The vote was 79 to 14, far more than the two-thirds needed to override the veto that President Bush cast last Friday. On Tuesday, the House voted by 361 to 54 in favor of the bill, also well over the two-thirds barrier to nullify the veto.

Enactment of the water projects measure had been widely expected, despite the veto, given the importance of the bill to individual districts and, of course, the lawmakers that represent them. The measure embraces huge endeavors like restoration of the Florida Everglades and relief to hurricane-stricken communities along the Gulf Coast and smaller ones like sewage-treatment plants and dams important to smaller constituencies.

The veto of the water bill was the fifth cast by Mr. Bush, and the first to be overridden by Congress. The president and some Republicans had complained that the bill was wasteful. Some critics said the measure did not do enough to reform the Army Corps of Engineers, which would handle much of the work, and was larded with political pork.

But, as the comments of lawmakers made clear today, pork is in the eye of the beholder.

The bill “is one of the few areas where we actually do something constructive,” Senator Trent Lott of Mississippi, the Republican whip, told The Associated Press. He said the bill contains “good, deserved, justified projects.”

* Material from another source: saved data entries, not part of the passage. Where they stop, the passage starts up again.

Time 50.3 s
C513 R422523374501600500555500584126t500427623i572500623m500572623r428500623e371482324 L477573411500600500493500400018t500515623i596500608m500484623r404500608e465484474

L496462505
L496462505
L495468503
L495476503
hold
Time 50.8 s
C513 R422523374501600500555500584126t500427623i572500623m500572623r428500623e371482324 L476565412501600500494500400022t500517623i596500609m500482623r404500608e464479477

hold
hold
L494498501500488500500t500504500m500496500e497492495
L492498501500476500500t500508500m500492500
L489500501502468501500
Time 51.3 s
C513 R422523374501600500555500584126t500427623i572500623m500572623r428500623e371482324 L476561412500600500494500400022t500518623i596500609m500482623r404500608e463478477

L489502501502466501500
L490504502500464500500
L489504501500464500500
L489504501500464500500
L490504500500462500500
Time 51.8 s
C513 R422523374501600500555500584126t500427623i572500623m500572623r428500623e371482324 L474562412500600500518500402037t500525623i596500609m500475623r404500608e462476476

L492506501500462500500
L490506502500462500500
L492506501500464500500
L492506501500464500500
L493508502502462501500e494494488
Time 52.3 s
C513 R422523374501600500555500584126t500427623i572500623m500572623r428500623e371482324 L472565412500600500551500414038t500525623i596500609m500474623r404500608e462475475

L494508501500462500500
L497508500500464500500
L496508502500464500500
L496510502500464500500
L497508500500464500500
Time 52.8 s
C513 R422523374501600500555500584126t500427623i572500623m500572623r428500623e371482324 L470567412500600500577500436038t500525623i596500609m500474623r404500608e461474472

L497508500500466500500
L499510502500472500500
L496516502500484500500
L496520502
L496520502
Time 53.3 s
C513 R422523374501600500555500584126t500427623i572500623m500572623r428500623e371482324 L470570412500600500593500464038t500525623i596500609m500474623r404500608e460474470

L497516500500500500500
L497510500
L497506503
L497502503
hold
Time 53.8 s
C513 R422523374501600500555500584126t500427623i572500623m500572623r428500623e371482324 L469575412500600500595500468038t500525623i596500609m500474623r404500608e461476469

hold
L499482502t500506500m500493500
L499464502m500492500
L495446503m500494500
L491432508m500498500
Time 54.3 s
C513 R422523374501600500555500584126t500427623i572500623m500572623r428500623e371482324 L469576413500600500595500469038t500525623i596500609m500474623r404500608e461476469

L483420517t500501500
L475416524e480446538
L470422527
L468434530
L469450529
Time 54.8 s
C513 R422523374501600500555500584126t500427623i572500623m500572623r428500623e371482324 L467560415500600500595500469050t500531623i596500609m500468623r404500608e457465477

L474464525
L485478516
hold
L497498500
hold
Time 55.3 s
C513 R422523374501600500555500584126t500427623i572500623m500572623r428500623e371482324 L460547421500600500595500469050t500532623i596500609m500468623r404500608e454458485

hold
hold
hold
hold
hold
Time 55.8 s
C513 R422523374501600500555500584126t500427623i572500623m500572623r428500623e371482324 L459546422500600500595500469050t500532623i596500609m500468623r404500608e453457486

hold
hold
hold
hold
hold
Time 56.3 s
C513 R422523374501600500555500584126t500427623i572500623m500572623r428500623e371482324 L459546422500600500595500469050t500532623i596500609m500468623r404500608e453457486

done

Senator David Vitter, Republican of Louisiana, also argued in favor of overriding the veto. “This bill is enormously important, and it has been a long time coming,” Mr. Vitter said.

Mr. Lott and Mr. Vitter side with President Bush far more often than they oppose him. But both senators represent areas that were hard-hit by Hurricane Katrina, and their votes to override Mr. Bush’s veto underscored the adage that politics is basically local, or at least regional.

Then, too, the bill was the first water-projects measure in several years, so there was plenty of pent-up demand for money in locales from coast to coast.